The price hikes take into account the prospect of a further increase in costs and the months-long waitlist. According to Tesla’s Chief Finance Officer (CFO), Zachary Kirkhorn, the current cost structure is 10% to 15%, dependent on the swings in prices of key raw materials. The price hikes also come at a time when the automaker is planning to cut 10% of its workforce.
Rising Raw Material Costs
According to Reuters, the electric car giant raised prices as the costs for aluminum and lithium used in cars, along with batteries, have increased significantly. In addition, the automaker is struggling to source chips and other supplies crucial to the production chain due to industry-wide shortages.
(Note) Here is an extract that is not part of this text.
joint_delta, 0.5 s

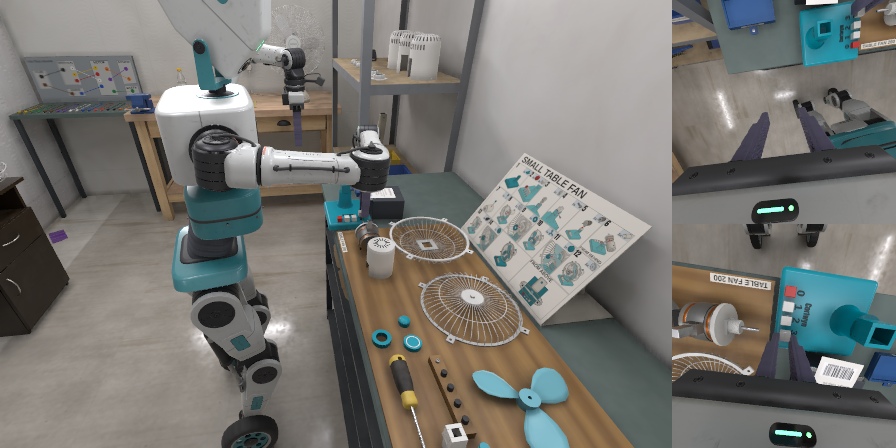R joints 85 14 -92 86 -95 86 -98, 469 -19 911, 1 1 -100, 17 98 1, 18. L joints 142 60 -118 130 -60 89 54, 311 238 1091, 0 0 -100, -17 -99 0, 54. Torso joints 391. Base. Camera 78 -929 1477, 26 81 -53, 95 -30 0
Elon Musk has previously reiterated the need for carmakers to get into the lithium business to try and keep the price of the key raw material low.
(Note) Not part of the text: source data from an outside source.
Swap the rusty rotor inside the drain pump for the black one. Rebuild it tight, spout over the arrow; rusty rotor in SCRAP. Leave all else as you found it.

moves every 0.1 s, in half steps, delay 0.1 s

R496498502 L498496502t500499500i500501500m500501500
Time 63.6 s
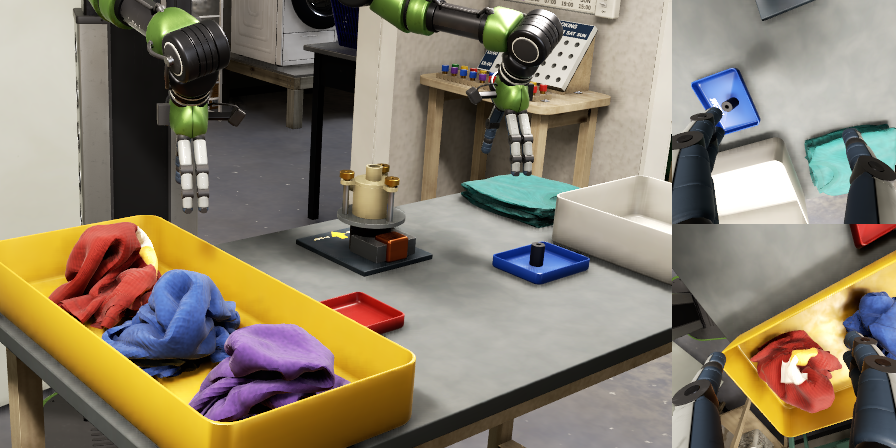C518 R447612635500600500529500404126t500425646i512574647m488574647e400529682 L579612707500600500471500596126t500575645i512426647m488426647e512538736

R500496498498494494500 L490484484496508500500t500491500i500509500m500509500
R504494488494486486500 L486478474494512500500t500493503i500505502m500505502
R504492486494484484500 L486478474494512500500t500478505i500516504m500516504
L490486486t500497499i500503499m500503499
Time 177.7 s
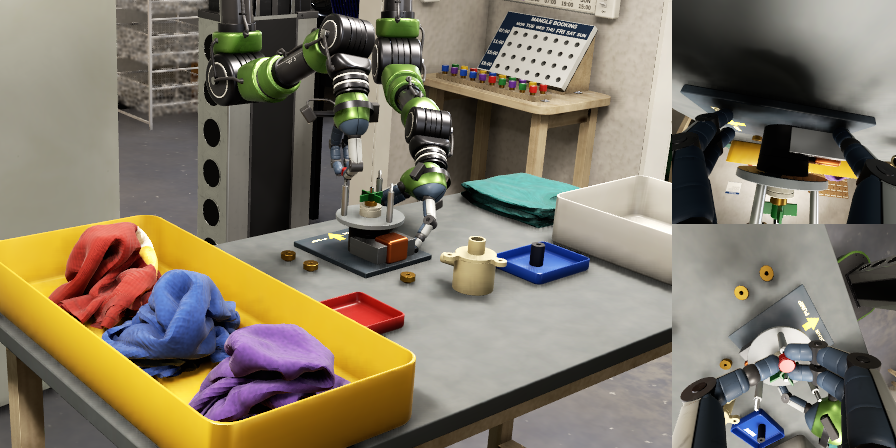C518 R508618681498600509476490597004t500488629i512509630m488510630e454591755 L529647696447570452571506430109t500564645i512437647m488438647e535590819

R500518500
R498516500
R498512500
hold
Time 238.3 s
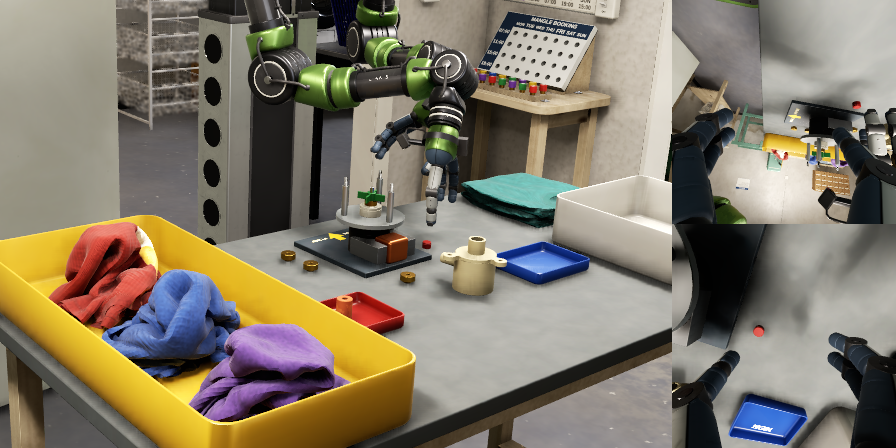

According to Musk, despite posting record profits in the last quarter, the hikes are not unreasonable. The new prices take into account the anticipated supplier and logistics cost growth expected to happen over the next six to 12 months.
Credit Suisse (CS) has already raised concerns that the price hikes could destroy demand. Nevertheless, Rivian Automotive (RIVN) CFO, Claire McDonough, has said that customers are opting for the most high-end models amid the price rise.
Wall Street’s Take
Wedbush analyst Daniel Ives has reiterated a Buy rating on Tesla with a $1,000 price target, implying a 56.6% upside potential. Yesterday’s all-hands Twitter shareholders meeting could shed more light on the proposed $44 billion takeover of the social media giant. Delays in the proposed takeover have weighed significantly on Tesla stock.
The Street is optimistic about Tesla stock going by the Moderate Buy consensus rating based on 16 Buys, eight Holds, and six Sell ratings. The average Tesla price forecast of $917.1 implies a 43.6% upside potential from current levels.
Bloggers’ Opinion
TipRanks data shows that financial bloggers’ opinions are 74% Bullish on Tesla, compared to a sector average of 68%.
Key Takeaway
The decision to hike car prices could help safeguard Tesla’s profit margins amid rising production costs. However, the hikes could also affect demand for high-end cars amid runaway inflationary pressures worldwide.